Estimating a mean with (rescaled units) \sigma^2/n = 1. The flat line is the unbiased rule \bar X, with constant risk 1. The parabola is a shrinkage rule c\bar X that pulls the estimate toward 0; its risk is c^2 + (1-c)^2\theta^2. Slide the shrinkage factor c: for \theta near 0 the shrinkage rule wins (lower risk), but for large |\theta| it loses. They cross — the visual proof that no rule dominates, and the reason we need Bayes or minimax to choose.

Risk is an expectation over the data you might have seen. It is a property of the rule and the true \theta, computed before you look at your one dataset — not the loss you incur on the sample in your hand. On any particular dataset a high-risk rule might happen to nail the answer, and a low-risk rule might badly miss; risk only promises good behaviour on average across repetitions. And because true risk depends on the unknown \theta, you can never compute your rule's actual risk from data alone — you estimate it, or you commit to a prior (Bayes) or to the worst case (minimax).

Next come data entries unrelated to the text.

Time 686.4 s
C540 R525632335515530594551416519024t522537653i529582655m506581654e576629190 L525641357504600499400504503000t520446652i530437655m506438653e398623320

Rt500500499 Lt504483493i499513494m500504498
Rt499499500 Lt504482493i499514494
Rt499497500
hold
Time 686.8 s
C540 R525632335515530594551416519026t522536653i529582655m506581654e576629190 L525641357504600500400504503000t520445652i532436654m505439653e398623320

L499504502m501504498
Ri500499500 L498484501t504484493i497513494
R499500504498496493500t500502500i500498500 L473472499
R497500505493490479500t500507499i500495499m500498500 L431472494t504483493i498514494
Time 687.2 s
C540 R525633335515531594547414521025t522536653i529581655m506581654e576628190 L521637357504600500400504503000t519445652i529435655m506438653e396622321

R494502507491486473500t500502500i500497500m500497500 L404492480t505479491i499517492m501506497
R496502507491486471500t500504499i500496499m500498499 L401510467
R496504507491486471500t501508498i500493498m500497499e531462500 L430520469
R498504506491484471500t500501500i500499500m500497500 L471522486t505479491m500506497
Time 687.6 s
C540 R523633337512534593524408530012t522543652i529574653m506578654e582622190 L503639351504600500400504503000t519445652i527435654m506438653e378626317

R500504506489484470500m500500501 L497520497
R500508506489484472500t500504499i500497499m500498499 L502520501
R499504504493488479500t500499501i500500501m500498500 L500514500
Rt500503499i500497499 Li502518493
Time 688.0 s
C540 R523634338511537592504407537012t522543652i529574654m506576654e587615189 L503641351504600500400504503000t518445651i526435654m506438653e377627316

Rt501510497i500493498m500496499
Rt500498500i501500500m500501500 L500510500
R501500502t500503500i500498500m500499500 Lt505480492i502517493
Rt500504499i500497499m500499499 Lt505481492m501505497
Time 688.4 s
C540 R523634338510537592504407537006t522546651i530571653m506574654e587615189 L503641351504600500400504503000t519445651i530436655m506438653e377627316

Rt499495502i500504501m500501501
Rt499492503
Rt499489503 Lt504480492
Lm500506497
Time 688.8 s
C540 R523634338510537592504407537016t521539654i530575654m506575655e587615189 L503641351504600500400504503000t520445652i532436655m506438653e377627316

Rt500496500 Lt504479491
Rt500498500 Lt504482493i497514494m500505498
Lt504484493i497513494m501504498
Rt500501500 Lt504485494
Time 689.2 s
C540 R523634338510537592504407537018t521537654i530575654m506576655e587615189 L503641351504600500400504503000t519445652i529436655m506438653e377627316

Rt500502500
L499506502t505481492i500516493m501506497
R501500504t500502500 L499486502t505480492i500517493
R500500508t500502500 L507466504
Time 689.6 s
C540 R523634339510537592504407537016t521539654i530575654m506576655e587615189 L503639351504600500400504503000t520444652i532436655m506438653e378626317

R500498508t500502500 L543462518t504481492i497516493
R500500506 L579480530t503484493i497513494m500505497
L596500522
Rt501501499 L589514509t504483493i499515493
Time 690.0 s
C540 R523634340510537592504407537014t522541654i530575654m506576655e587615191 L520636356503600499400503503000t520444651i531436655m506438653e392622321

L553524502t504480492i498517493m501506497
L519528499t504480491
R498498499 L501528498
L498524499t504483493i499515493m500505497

Confusing "low risk" with "I got it right this time" is a category error.

Minimax feels pessimistic — you optimise against an adversary who gets to choose the true \theta to hurt you most. But it earns its keep when being badly wrong is catastrophic and you have no trustworthy prior: think safety engineering, robust control, or an opponent in a genuine game who really is trying to beat you. There is also a deep bridge between the two philosophies. A minimax rule is often a Bayes rule for the least-favourable prior — the prior an adversary would choose — so minimax is, in a sense, Bayesian analysis against your worst enemy's beliefs. Bayes optimises for the world you expect; minimax insures against the world you fear. Mature analysis keeps both lenses handy.